Ochota na seks jest pierwszym krokiem do orgazmu. Co masz jednak zrobić, jeśli Twoje libido wciąż jest w dołku, a Twój partner nie wywołuje podniecenia? Możesz wspomóc się naturalnymi afrodyzjakami dostępnymi w każdej kuchni, które podniosą chęć na seks i zwiększą szanse na orgazm.
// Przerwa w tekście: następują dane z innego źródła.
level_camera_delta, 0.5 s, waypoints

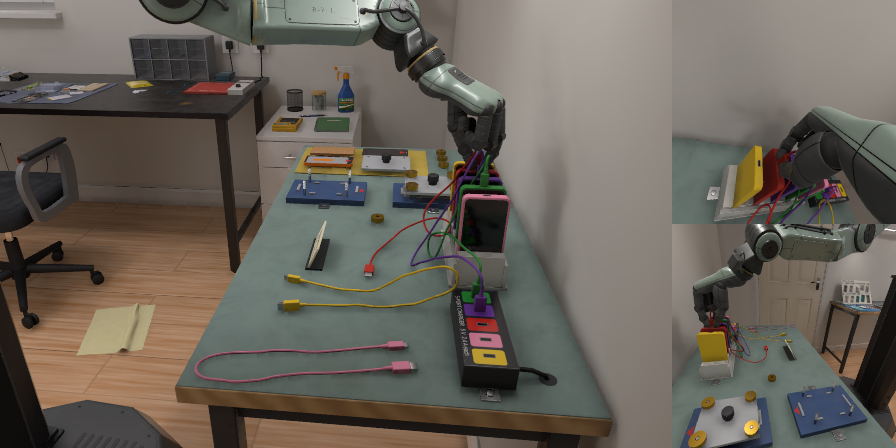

Produkty wspomagające w stosowaniu diety
Naturalne afrodyzjaki – turbiny miłości
Kiedy czujesz, że Twoje libido spada, kolejny stosunek nie daje Ci przyjemności i tracisz ochotę na następny raz, możesz sięgnąć po afrodyzjaki. To substancje, które natura wyposażyła w możliwość stymulowania hormonów płciowych. W przeszłości takie atrybuty przypisywano magicznym napojom czy ludowym wywarom. Ówcześnie zawdzięczano im również zwiększoną płodność, dodatkowe pokłady wigoru i wzmocnienie odporności. W starożytnej Grecji powstanie niektórych z nich kojarzono z boginią Afrodytą. Dziś wiemy już, że kilka z produktów dostępnych w każdej spiżarni może skutecznie zwiększać popęd płciowy. Przyjrzyjmy się najpopularniejszym z nich.
Owoce morza
Choć nie są bardzo popularne w naszym kraju, to cynk i kwasy omega w nich zawarte stymulują nasz organizm. Owoce morza pobudzają nie tylko swoim smakiem, ale także niestandardowym kształtem, a nawet teksturą składników. Dzięki temu nęcą nie tylko kubki smakowe, ale także dotyk i węch.
Bezpieczny i udany seks
Warzywa
Zdecydowanie łatwiej dostępne w naszej kulturze kulinarnej są warzywa, które, jak się okazuje, również mogą pobudzać libido. Marchew, szparagi, imbir, kapary czy seler, szczególnie w otoczeniu przypraw uwydatniających ich walory smakowe, np. kardamonu, mogą sprawić, że Twój partner wyda Ci się bardziej pociągający niż zwykle.
Przyprawy
Skoro już wspomnieliśmy o przyprawach, to warto dodać, że kilka z nich może wzbudzać podniecenie. Tę kompetencję anyżu znano już w starożytnym Rzymie. Szafran z kolei poprawia samopoczucie i łagodzi napięcie przedmiesiączkowe, przez co może zachęcać kobiety do większej aktywności w łóżku. Cuda zdziała także słodki smak wanilii i cynamonu oraz intensywny zapach kardamonu, który jest dodawany również do męskich perfum. Wśród innych przyprawowych afrodyzjaków wymienia się też koper i gałkę muszkatołową.
Alkohol
Powszechnie wiadomo, że również alkohol może skutecznie zachęcać do stosunku. Może, lecz nie musi. Odpowiednia ilość napojów wyskokowych działa relaksacyjnie i pobudza zmysły, natomiast zbyt duże stężenie alkoholu we krwi może usypiać, osłabiać sprawność seksualną, powodować zmęczenie, uczucie ociężałości oraz – u mężczyzn – problemy z erekcją. Najlepszymi płynnymi afrodyzjakami z procentami są czerwone wino, białe porto, brandy owocowe, szampan i wermut w odpowiednich dawkach.
Słodycze
Dobrym afrodyzjakiem jest też czekolada, której pobudzające walory zachwalał sam Casanova. Zawarta w niej masa kakaowa pobudza, niweluje zmęczenie i poprawia nastrój. Roztopiona czekolada świetnie nadaje się również jako dip do owoców lub nadzienie romantycznych deserów. Sprawdzonym i dobrze znanym afrodyzjakiem jest także miód, którego gęsta konsystencja i słodki smak aktywizują libido. Podobne właściwości przypisuje się truflom.
Uwiedź zapachem
Ale walory natury pobudzające popęd możesz wykorzystać nie tylko w kuchni. Kuszące zmysły zapachy naturalnych składników możesz użyć także w formie płynów do kąpieli, balsamów czy olejków zapachowych do masażu. Wśród przykładów możemy podać mleko do kąpieli o zapachu miodu i wanilii, cynamonowy balsam antycellulitowy oraz olejek goździkowy.